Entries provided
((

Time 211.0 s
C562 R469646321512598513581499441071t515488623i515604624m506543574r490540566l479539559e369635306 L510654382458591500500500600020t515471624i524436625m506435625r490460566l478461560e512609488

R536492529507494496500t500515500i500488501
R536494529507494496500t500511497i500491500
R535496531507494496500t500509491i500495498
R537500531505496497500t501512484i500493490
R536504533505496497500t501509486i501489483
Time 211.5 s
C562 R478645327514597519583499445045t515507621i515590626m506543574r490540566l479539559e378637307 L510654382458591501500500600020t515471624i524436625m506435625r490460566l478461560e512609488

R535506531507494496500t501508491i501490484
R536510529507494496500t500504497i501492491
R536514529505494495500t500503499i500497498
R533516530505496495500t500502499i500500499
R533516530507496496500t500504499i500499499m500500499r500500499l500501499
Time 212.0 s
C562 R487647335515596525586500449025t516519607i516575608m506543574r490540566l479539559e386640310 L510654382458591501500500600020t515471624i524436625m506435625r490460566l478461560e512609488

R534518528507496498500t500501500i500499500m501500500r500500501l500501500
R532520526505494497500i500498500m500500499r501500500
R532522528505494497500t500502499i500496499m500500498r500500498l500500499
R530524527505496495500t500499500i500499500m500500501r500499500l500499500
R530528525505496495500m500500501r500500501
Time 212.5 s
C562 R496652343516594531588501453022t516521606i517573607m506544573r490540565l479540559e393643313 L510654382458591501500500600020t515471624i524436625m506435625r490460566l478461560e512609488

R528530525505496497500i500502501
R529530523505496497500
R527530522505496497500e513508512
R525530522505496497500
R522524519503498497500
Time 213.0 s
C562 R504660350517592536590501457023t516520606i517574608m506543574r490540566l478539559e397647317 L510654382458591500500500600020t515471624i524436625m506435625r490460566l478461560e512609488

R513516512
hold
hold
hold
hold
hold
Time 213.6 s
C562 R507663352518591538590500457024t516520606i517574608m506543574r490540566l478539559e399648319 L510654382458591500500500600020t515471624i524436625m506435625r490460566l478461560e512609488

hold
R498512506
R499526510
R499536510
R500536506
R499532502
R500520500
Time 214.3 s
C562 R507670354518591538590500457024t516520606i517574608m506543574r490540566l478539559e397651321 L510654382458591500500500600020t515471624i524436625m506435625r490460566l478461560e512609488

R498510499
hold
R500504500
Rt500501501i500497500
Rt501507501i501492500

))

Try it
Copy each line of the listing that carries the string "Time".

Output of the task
Time 211.0 s
Time 211.5 s
Time 212.0 s
Time 212.5 s
Time 213.0 s
Time 213.6 s
Time 214.3 s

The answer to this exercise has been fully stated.